Packed with plant protein and fibre, lentils curb hunger and help your gut microbiome to thrive.” Angela Dowden, author of The Anti-Inflammatory Recipe Book

1 tablespoon olive oil

1 large red onion, thinly sliced

50 g (2 oz) fresh root ginger, peeled and chopped

4 garlic cloves, thinly sliced

125 g (4 oz) green lentils, rinsed

100 g (3½ oz) red lentils, rinsed

½ teaspoon ground cinnamon

400 g (13 oz) tomatoes, roughly chopped, or 400 g (13 oz) can chopped tomatoes

350 ml (12 fl oz) water or vegetable stock

2 teaspoons nigella seeds

Salt and pepper

Parsley, to garnish

To serve

Lemon wedges

Wholemeal flatbreads (optional)

Heat the oil in a large, heavy-based saucepan over a medium-low heat, add the onion, ginger and garlic and cook gently for 10 minutes until softened but not coloured.

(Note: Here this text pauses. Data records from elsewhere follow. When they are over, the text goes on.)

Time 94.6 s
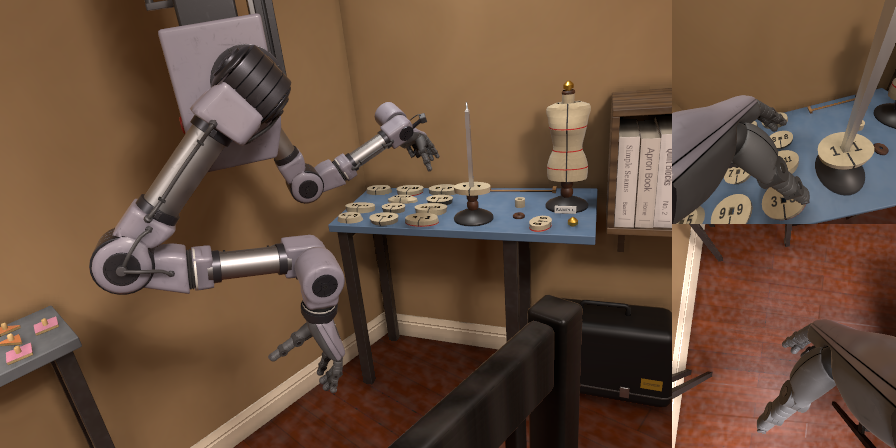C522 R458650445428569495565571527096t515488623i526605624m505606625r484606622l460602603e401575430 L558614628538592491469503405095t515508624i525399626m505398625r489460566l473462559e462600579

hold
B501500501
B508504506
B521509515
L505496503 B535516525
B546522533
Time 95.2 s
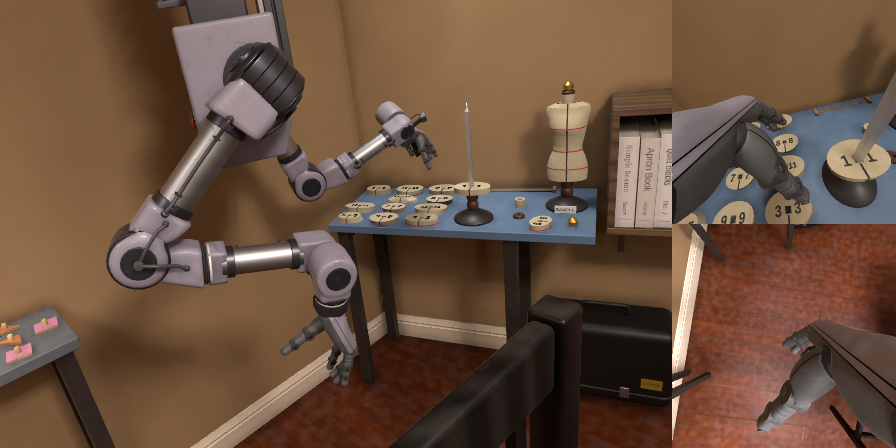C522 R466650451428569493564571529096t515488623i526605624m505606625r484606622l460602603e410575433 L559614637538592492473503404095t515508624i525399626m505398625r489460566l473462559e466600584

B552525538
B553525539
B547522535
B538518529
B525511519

Stir in the lentils and cinnamon. Add the tomatoes and measured water or stock. Season with salt and pepper and bring to the boil. Reduce the heat, cover and leave to simmer gently for 30–35 minutes or until the lentils are tender and the liquid has been absorbed.

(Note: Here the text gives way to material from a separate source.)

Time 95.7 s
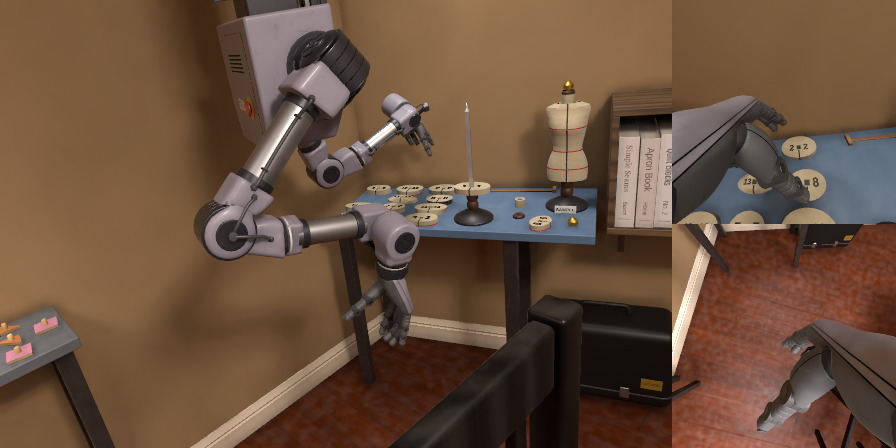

Spoon the lentils into bowls, sprinkle with the nigella seeds and garnish with parsley leaves. Serve warm with lemon wedges and toasted wholemeal flatbreads, if liked.

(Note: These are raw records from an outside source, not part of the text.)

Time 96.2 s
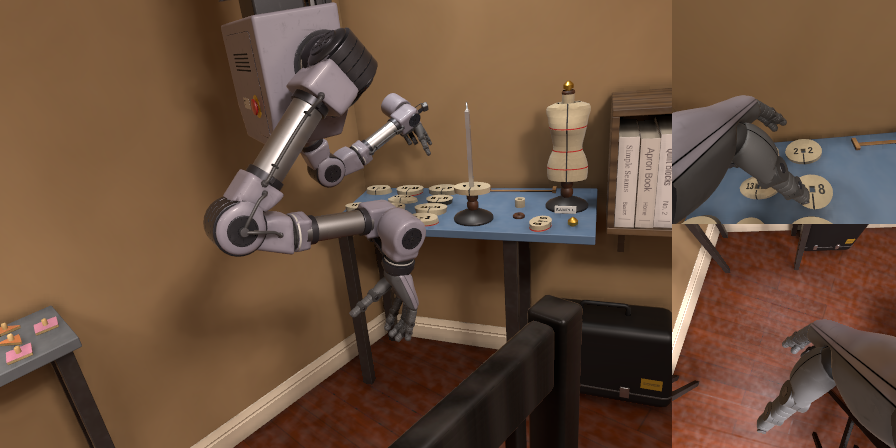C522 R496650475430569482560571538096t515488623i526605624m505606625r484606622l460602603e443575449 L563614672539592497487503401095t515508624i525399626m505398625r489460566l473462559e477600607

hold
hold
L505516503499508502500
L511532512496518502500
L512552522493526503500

For no-cook lentil, tomato & onion salad

Rinse and drain a 250 g (8 oz) pack cooked lentils. Place in a bowl and mix with ½ finely chopped red onion, 4 chopped tomatoes, 1 small crushed garlic clove, a 1 cm (½ inch) piece of peeled and finely grated fresh root ginger and 2 tablespoons chopped parsley. Make a dressing with 1 tablespoon olive oil, 2 tablespoons lemon juice, pinch of ground cinnamon, pinch of ground paprika and some salt and pepper. Toss the lentil salad in the dressing and serve, garnished, as above.